The second section, for example, moves one year back from the time of Georgia’s visit to Raymond, to the moment Georgia learned of Maya’s death. Maya was Raymond’s wife. Georgia’s had been angry with Maya for many years because Maya slept with a man Georgia had been having an affair with.

At this point, readers might think a pattern is developing, that Munro will return to the front story in Raymond’s living room, thus establishing an alternating pattern of sections: front story, back story, front story, and so on. Instead, the third section moves even deeper into the past, back to the time Georgia and her husband first visited Maya and Raymond’s house. The fourth section remains deep in back story, but moves forward from the third section to characterize the development of Georgia and Maya’s friendship. The fifth section continues with this, and establishes the start of Georgia’s affair; the sixth clarifies their friendship and the downfall of Georgia’s affair; the seventh section, which is longer than the previous five sections, details the emotional breakdown and distance within Georgia and Maya’s friendship.

The eighth section returns readers to the present-tense front story, the conversation between Georgia and Raymond. But quickly readers are moved through to the ninth section, to Georgia’s final memories of Maya. The tenth and final section brings readers again to Raymond’s living room, where Raymond asks Georgia how they should behave:

“Differently,” says Georgia. She puts a foolish stress on the word, meaning that her answer is so lame that she can offer it only as a joke.

The moment is like an epiphany. In the hands of a lesser writer, it would become an epiphany. But Munro moves past epiphany, as even Georgia realizes the “lame”-ness of the moment, of her answer, putting that “foolish stress” on the word.

A writer analyzing the craft of Munro’s stories can expect a long and rewarding journey. Her stories’ structures are often not easily visible. We writers examining her craft are consciously studying how the stories are put together; a reader engaged in her work simply for enjoyment will likely never know the exact reasons for its complicated construction. That is to say, such readers may read and re-read her stories only with pleasure and wonder.

“Too many things,” the creative writing instructor said. The opening is revelatory regarding Munro’s approach to craft. But what reader would expect to encounter the story that follows? Munro’s approach is in direct contrast to much of the simple Poe-derived craft advice passed among short story writers for over 150 years. Rust Hills, in Writing in General and the Short Story in Particular, reminds his readers that “Poe spoke of the short story as providing ‘a single and unique effect…[and if the author’s] very initial sentence tend not to the outbringing of this effect, then [the author] has failed in [the] first step.’” Few of Munro’s first sentences tend to the unity of the work, yet her work is always unified.

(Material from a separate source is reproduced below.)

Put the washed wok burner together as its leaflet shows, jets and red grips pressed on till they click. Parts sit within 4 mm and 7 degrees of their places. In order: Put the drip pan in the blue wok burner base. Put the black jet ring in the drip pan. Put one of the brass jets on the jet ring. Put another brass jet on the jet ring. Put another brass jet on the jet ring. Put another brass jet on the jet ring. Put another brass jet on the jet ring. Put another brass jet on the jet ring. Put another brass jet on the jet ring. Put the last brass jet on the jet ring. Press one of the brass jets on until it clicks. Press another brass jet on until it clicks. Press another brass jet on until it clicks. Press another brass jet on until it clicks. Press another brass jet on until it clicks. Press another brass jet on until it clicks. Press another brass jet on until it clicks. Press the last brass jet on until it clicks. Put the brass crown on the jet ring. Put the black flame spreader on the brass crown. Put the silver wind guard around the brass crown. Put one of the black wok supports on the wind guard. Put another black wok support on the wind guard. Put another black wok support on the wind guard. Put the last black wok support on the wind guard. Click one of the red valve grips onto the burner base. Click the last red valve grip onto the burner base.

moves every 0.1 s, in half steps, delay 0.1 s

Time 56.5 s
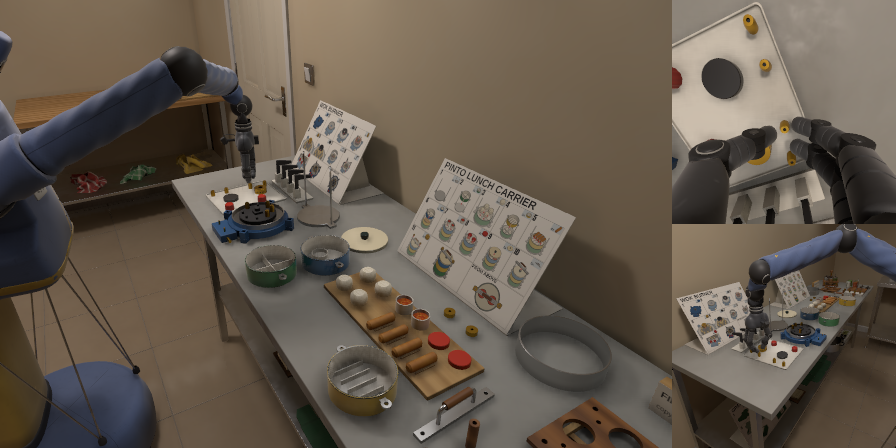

There are other stories as intricately designed as Munro’s best work; James Baldwin’s “Sonny’s Blues” is one such story. Munro’s design is responsible for its durability, and readers will always be excited about her work because our expectations are never easily met. If it’s true that we never want what comes too easily to us, then that is another reason Munro’s fiction will endure long past her lifetime. Reading her work can, at times, frustrate readers—especially students and readers encountering literature for the first time—because readers must surrender completely to her narrative control. But when readers finish her stories, we cannot deny that we’ve been permanently altered.